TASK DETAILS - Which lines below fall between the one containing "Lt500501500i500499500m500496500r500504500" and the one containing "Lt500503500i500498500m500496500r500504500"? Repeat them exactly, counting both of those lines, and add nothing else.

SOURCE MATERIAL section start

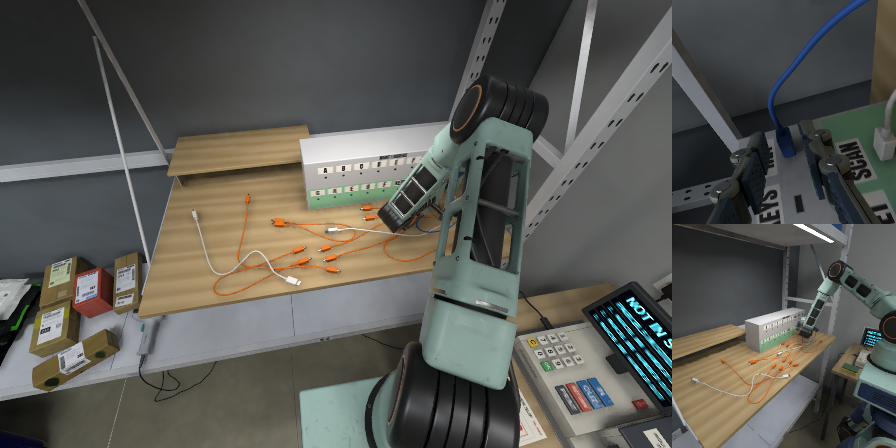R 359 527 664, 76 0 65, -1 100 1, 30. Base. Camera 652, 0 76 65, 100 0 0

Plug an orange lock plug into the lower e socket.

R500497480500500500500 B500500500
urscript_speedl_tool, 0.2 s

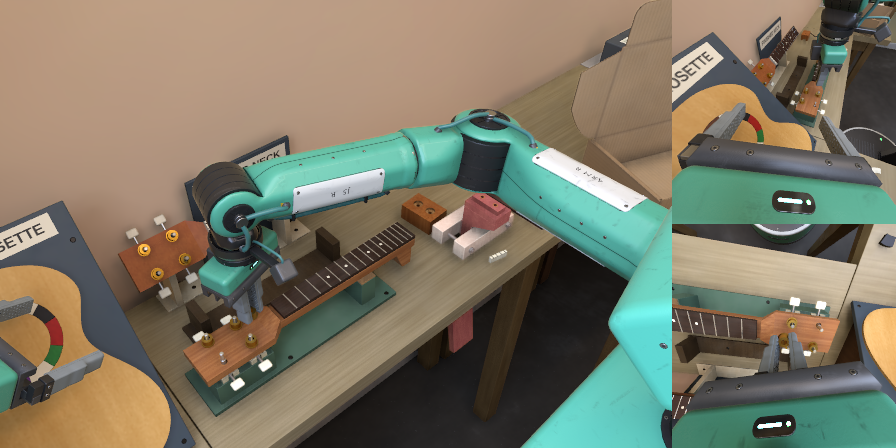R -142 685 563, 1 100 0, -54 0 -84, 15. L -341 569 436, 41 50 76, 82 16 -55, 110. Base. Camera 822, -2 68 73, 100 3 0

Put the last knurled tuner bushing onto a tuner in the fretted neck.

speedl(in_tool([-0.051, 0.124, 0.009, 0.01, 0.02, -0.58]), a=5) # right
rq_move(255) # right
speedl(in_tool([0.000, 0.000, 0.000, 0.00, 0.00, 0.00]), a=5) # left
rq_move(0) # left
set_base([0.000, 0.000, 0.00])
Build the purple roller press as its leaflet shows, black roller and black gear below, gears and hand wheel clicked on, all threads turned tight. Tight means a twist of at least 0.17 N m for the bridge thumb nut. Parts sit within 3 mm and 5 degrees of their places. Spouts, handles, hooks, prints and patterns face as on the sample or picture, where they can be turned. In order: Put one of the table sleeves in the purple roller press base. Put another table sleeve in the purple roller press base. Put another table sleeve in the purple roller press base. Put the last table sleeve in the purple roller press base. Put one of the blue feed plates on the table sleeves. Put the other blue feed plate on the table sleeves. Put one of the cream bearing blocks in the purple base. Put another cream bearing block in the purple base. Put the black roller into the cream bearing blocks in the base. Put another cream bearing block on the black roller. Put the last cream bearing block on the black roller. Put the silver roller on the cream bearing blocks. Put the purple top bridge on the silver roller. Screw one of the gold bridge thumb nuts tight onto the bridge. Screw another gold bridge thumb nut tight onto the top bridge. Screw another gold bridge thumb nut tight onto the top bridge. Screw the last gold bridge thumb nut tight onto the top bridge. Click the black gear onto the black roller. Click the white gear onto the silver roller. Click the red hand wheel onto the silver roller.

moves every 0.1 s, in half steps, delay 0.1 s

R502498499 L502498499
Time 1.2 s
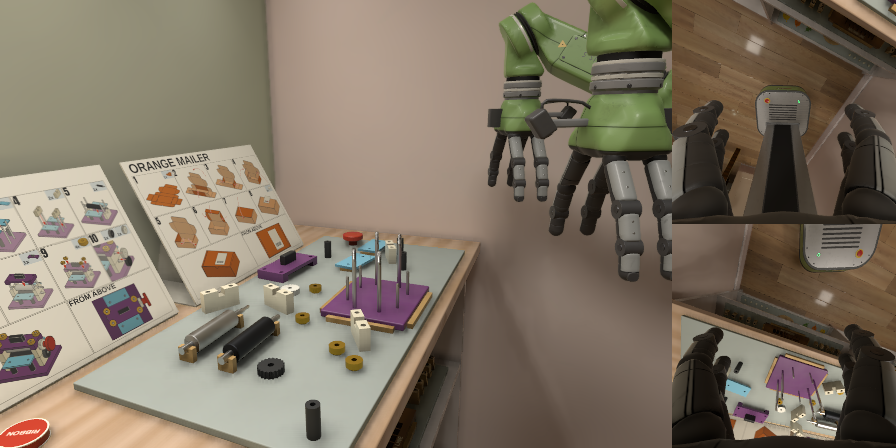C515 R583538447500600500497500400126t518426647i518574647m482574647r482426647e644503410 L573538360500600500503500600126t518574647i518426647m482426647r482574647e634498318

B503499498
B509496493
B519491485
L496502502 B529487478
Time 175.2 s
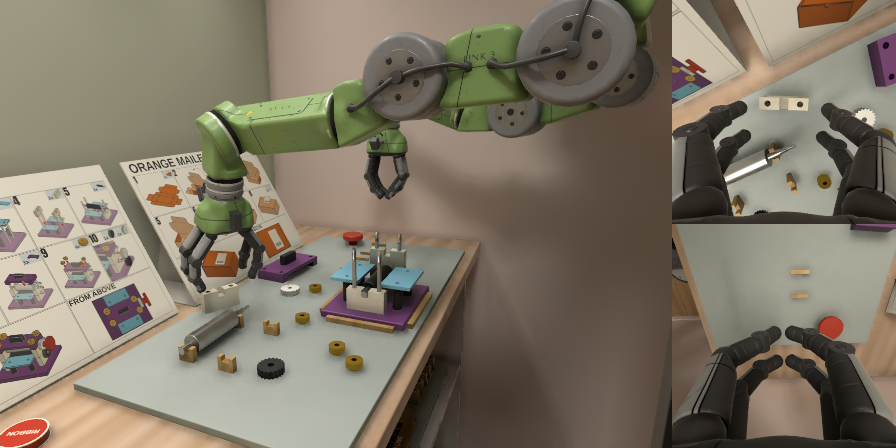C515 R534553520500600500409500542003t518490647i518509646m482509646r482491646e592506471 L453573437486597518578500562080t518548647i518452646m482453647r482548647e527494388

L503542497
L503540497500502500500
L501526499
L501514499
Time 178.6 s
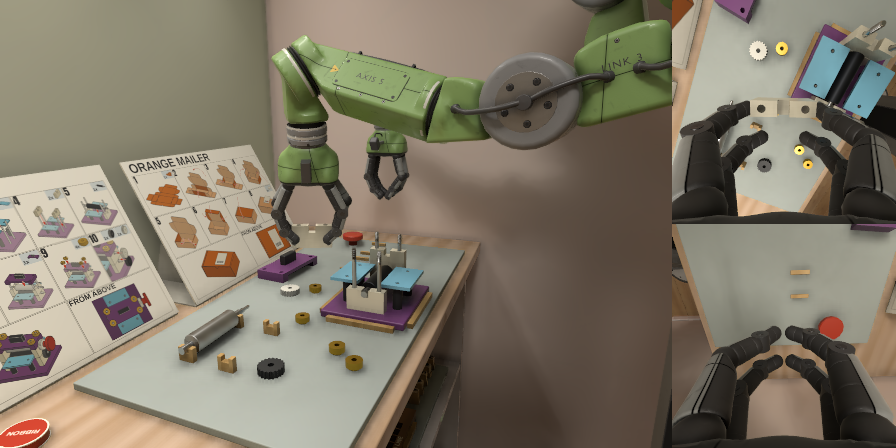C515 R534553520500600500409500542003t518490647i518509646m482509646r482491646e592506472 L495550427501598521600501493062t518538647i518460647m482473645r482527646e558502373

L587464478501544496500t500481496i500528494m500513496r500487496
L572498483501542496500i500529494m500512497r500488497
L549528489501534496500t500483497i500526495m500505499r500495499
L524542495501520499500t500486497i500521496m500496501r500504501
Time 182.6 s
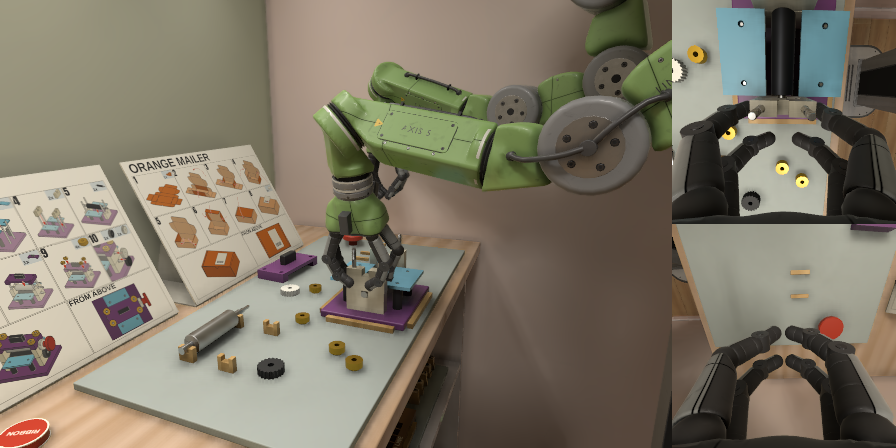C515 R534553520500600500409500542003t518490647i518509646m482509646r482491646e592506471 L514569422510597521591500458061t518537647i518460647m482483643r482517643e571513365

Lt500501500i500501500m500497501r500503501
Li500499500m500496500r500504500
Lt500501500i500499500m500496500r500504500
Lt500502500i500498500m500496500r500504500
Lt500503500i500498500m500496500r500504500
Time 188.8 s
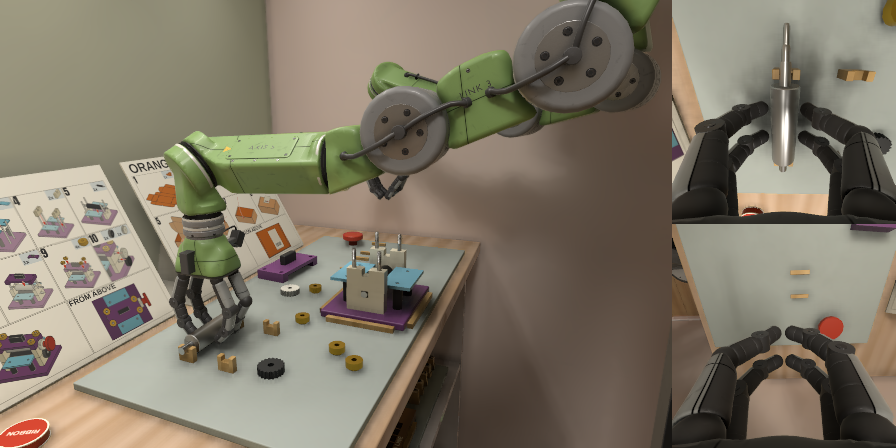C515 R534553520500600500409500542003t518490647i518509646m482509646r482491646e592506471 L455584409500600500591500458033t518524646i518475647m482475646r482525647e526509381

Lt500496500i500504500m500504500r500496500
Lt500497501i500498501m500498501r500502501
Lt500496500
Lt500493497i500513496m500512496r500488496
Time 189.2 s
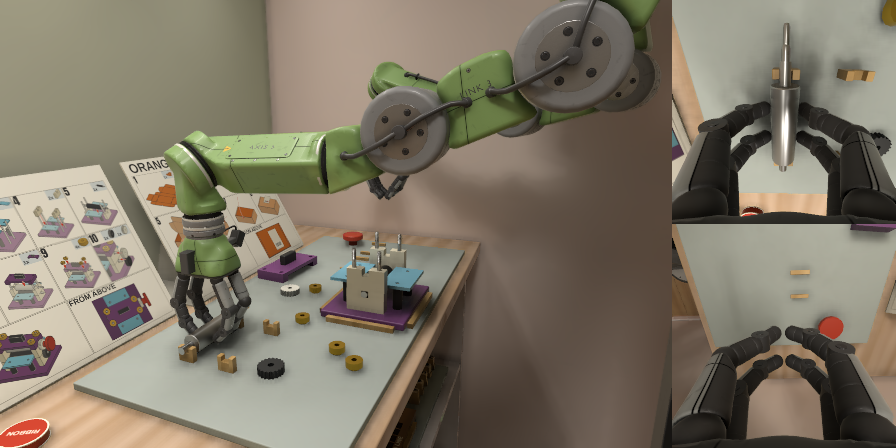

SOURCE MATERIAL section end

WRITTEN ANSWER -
Lt500501500i500499500m500496500r500504500
Lt500502500i500498500m500496500r500504500
Lt500503500i500498500m500496500r500504500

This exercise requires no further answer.